Wer Partner braucht, muss vertrauenswürdig und berechenbar sein.


Im tränenreichen Film "Jenseits von Afrika" (mit dem großartigen Klaus Maria Brandauer in tragender Nebenrolle) antwortet die Hauptfigur, die Dänin Karen Blixen, von skeptischen Briten in der Weite des afrikanischen Busches gefragt, auf welcher Seite das kleine Königreich im Ersten Weltkrieg stehe, sinngemäß mit dem Satz: "Ich hoffe, auf seiner eigenen."

Auf welcher Seite Österreich steht, ist eine Frage, die neue Dringlichkeit erhalten hat. Nicht nur wegen des jüngsten Konflikts um die Verteilung der Impfstoffe, aber auch. Tatsächlich suchen die europäischen Partner schon seit dem EU-Beitrittsantrag Hinweise nach der Rolle Österreichs. Eines der stärksten Argumente der Beitrittsskeptiker lautete damals, dass damit die Position Deutschlands in der EU nur weiter gestärkt werde. Das wird Angela Merkel seit 2017, als Sebastian Kurz Kanzler wurde, zwar anders sehen, doch die Differenzen mit der Regierung in Berlin waren meist taktischer Natur; in den allermeisten inhaltlichen Fragen stehen Berlin und Wien auf der gleichen Seite. Wie auch, bei der Fülle an gesellschaftlicher und wirtschaftlicher Verflechtung.

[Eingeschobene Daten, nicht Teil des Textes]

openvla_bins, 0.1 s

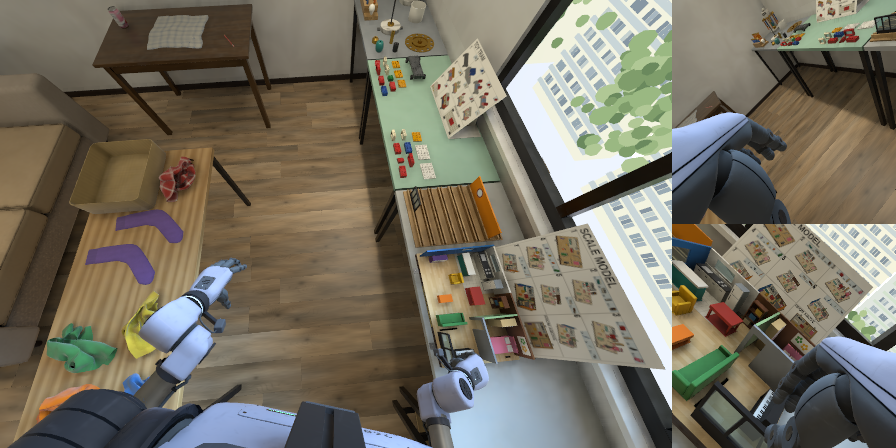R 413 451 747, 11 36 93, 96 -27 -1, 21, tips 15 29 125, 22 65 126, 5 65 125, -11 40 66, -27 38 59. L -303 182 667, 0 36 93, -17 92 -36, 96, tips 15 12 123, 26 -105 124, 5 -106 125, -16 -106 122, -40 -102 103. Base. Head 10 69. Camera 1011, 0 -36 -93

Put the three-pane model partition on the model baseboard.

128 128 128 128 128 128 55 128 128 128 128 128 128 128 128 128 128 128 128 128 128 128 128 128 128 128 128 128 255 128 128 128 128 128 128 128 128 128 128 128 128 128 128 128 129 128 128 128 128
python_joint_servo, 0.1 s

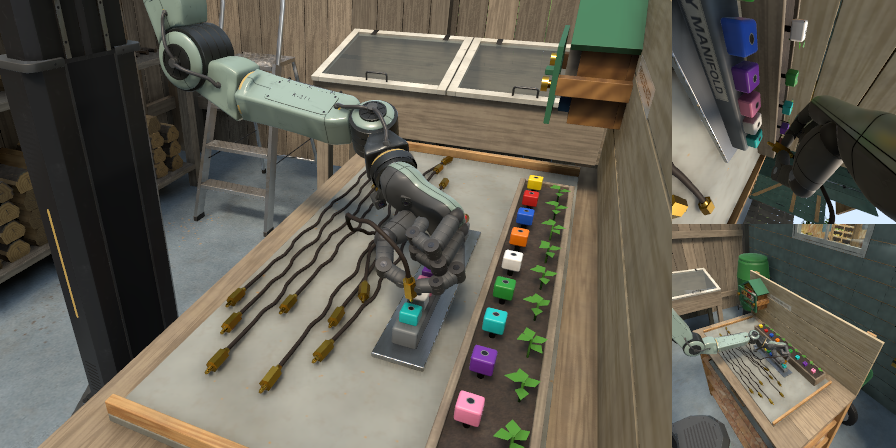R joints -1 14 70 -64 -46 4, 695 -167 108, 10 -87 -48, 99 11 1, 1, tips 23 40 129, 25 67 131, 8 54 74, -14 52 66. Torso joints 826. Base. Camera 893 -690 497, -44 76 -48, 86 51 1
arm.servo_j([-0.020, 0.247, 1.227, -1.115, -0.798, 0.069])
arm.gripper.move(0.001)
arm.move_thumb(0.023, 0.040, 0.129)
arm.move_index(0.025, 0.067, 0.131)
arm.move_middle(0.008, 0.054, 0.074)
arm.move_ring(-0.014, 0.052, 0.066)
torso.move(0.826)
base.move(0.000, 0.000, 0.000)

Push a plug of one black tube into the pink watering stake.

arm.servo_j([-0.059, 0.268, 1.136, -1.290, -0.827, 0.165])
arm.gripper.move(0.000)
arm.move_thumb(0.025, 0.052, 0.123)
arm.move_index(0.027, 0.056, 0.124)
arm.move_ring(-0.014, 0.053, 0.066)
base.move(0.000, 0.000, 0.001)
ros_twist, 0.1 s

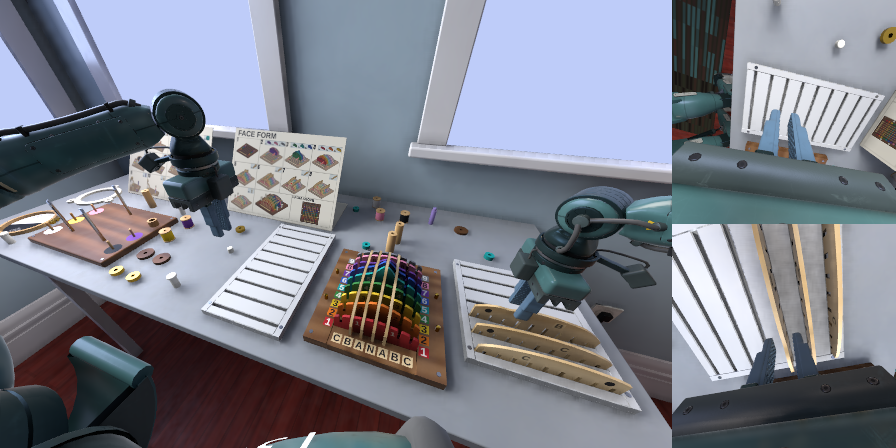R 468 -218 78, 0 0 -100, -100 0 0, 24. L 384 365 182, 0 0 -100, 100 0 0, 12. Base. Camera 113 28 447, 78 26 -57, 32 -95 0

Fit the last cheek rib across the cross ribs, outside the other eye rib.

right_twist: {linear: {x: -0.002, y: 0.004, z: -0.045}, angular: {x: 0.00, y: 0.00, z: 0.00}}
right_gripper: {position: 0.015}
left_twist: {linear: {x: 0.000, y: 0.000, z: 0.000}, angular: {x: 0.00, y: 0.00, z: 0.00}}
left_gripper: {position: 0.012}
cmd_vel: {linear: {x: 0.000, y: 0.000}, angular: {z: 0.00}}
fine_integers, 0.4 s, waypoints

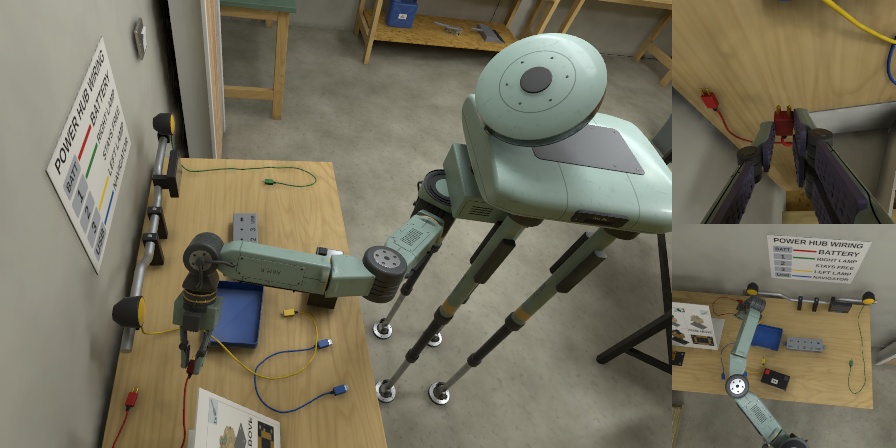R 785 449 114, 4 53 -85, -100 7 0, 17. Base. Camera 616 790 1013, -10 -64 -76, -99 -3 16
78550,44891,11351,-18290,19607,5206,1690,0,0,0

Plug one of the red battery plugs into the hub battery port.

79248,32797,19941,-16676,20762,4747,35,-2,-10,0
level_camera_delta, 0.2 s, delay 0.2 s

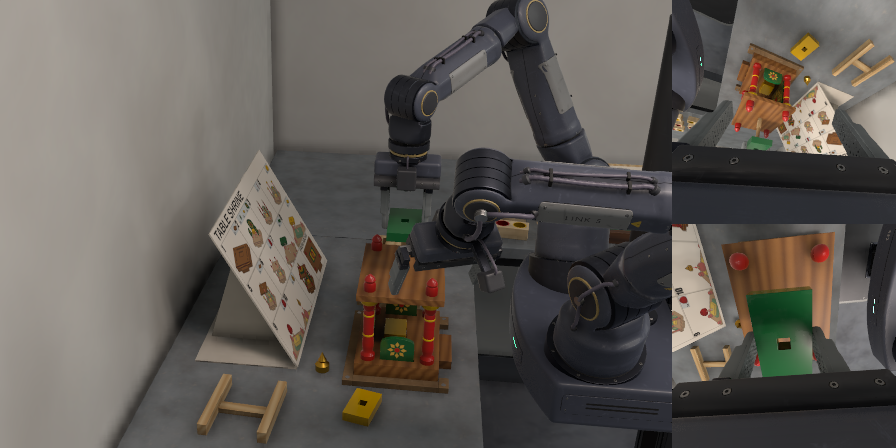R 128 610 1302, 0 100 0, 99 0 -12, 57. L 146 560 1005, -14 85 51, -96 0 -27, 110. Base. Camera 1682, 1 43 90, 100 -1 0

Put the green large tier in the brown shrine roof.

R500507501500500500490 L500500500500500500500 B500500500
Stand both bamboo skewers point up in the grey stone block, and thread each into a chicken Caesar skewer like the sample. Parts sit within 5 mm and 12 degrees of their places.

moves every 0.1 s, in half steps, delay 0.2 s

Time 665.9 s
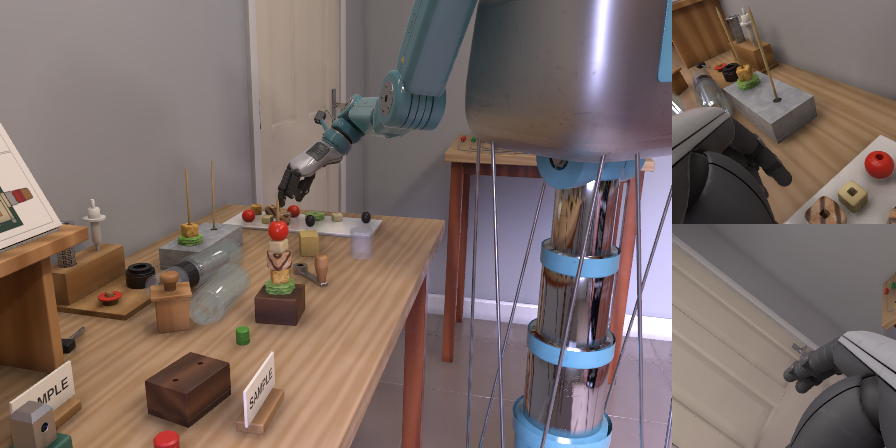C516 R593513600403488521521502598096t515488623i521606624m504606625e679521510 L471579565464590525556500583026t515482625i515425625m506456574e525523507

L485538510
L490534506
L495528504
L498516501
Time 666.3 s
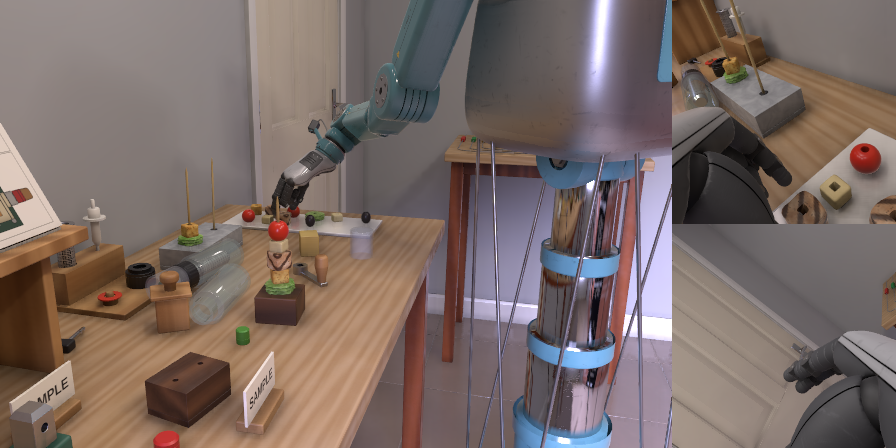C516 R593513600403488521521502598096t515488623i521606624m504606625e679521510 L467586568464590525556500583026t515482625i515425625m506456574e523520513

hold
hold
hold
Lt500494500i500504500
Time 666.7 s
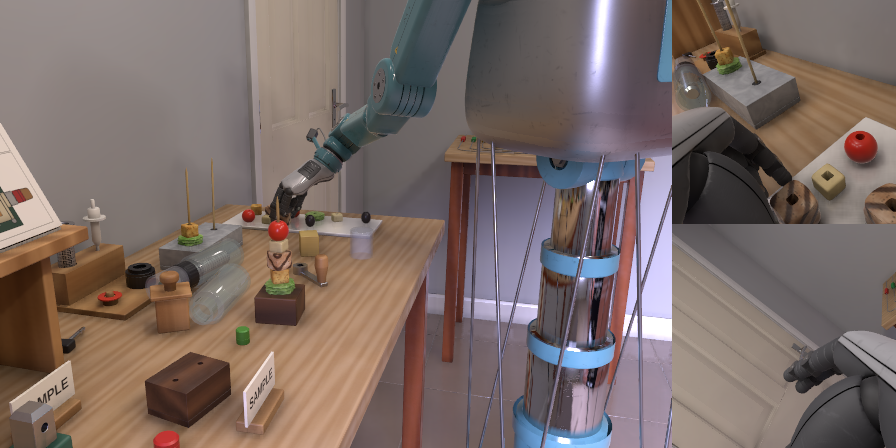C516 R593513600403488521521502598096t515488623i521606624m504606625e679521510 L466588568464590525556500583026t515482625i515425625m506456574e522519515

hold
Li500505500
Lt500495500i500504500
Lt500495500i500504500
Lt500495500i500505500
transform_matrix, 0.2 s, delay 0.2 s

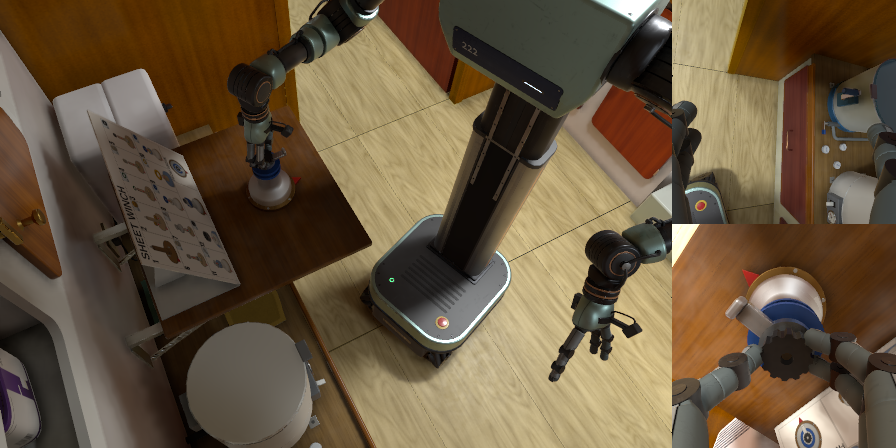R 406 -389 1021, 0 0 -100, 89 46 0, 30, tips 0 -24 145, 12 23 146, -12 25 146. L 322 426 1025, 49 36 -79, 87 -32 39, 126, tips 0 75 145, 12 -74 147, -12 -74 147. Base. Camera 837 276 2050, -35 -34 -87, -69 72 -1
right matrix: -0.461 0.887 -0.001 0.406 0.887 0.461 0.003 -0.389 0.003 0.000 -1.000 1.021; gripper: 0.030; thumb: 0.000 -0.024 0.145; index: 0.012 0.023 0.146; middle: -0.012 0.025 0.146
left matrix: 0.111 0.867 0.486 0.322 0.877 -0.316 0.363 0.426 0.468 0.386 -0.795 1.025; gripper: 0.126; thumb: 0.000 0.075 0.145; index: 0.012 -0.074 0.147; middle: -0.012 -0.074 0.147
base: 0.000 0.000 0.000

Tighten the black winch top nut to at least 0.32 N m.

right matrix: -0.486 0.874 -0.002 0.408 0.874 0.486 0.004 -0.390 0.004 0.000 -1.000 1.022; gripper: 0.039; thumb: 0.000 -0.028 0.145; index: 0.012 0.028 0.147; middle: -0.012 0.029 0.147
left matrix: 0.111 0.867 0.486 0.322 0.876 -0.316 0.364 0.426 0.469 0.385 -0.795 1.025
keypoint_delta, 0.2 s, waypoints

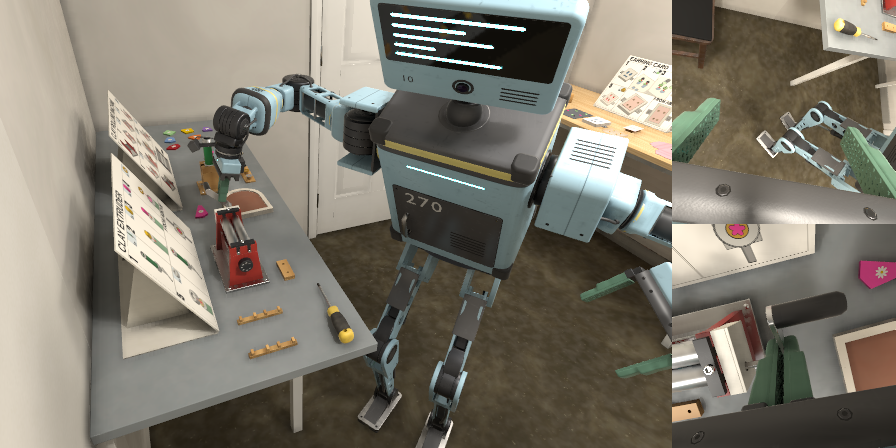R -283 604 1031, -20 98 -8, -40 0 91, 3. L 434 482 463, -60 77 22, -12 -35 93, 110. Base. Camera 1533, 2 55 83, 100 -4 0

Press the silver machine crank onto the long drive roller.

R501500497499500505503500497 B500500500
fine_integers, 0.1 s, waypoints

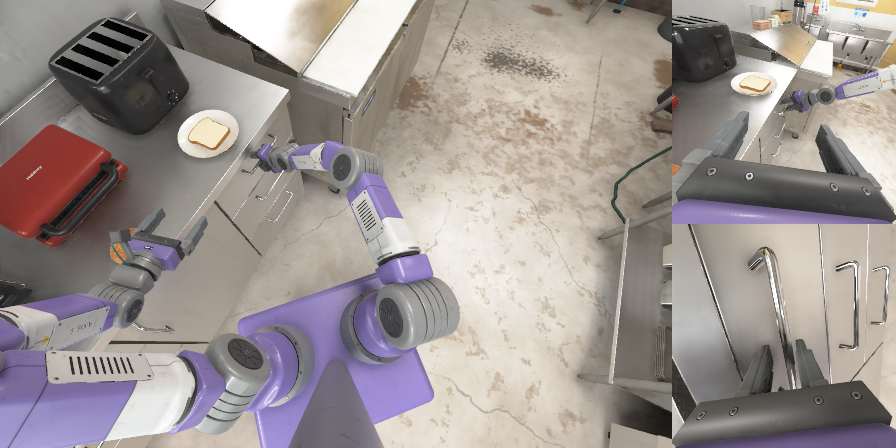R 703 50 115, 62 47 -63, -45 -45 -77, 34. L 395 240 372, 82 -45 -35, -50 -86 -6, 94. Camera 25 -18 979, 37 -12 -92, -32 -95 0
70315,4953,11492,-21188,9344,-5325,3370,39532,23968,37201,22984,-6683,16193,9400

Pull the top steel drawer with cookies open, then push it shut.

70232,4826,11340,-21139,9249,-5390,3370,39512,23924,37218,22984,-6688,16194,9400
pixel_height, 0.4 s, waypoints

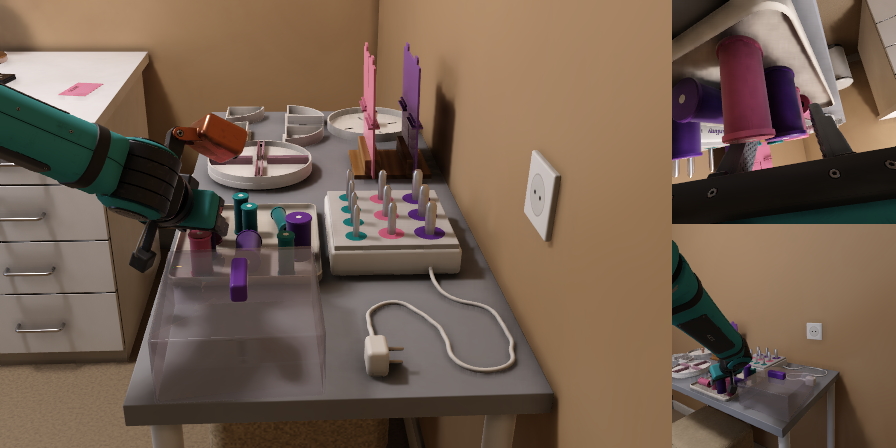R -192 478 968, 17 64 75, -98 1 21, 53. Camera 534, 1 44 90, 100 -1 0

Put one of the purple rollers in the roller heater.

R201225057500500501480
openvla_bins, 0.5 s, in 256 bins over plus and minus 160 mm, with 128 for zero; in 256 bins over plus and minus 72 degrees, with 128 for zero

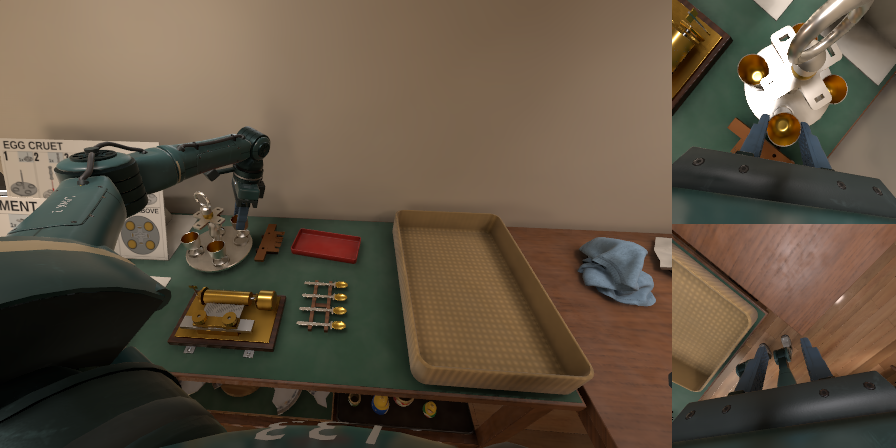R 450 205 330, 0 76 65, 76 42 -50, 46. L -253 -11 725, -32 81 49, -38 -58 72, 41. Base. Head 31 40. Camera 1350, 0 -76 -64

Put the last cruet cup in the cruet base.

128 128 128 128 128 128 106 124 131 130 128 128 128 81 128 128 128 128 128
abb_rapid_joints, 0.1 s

Interessen sind, wenngleich zweifellos von enormer Bedeutung, aber nur das eine; das andere sind Ideen - Ideen für die Zukunft inklusive konstruktiver Kritik an der Gegenwart und Konzepten für bessere Lösungen. Wo steht da Österreich? Man wüsste gerne Näheres.

Kanzler Kurz hat es bereits als Außenminister meisterhaft verstanden, Innenpolitik über die Brüsseler Bande zu spielen. Damit ist er auch heute im Kreis der Regierungschefs nicht allein. Das ist nicht immer schön anzusehen, gehört aber zum politischen Geschäft. Wer daraus unbedingt etwas Positives ableiten will, kann immerhin sagen, dass die Grenze zwischen Innen- und Europapolitik endgültig verschwunden ist.

Schwerer wiegt der Mangel an Berechenbarkeit, die der österreichischen Position in Brüssel mittlerweile anhängt. Das Liebäugeln mit den Visegrád-Vier war jenseits des Gebots guter Nachbarschaft und enger wirtschaftlicher Bande politisch nie ernst zu nehmen (hoffentlich!). In einem zu engen Bündnis mit Deutschland fehlt Österreich eigene Beinfreiheit. Von daher hatte die Allianz der "frugalen Fünf" mit den Niederlanden, Schweden, Dänemark und Finnland europapolitischen Charme mit Chance auf Substanz.

Doch wie passt diese Partnerschaft zum Ergebnis des Impfstreits, den Österreich mit durchaus guten Argumenten losbrach, um am Ende recht einsam dazustehen? Alles nur, um neue Schlagzeilen zu kreieren und abzulenken? Wenn ja, dann wäre das eine ernüchternde Antwort auf die Frage, wo Österreich steht.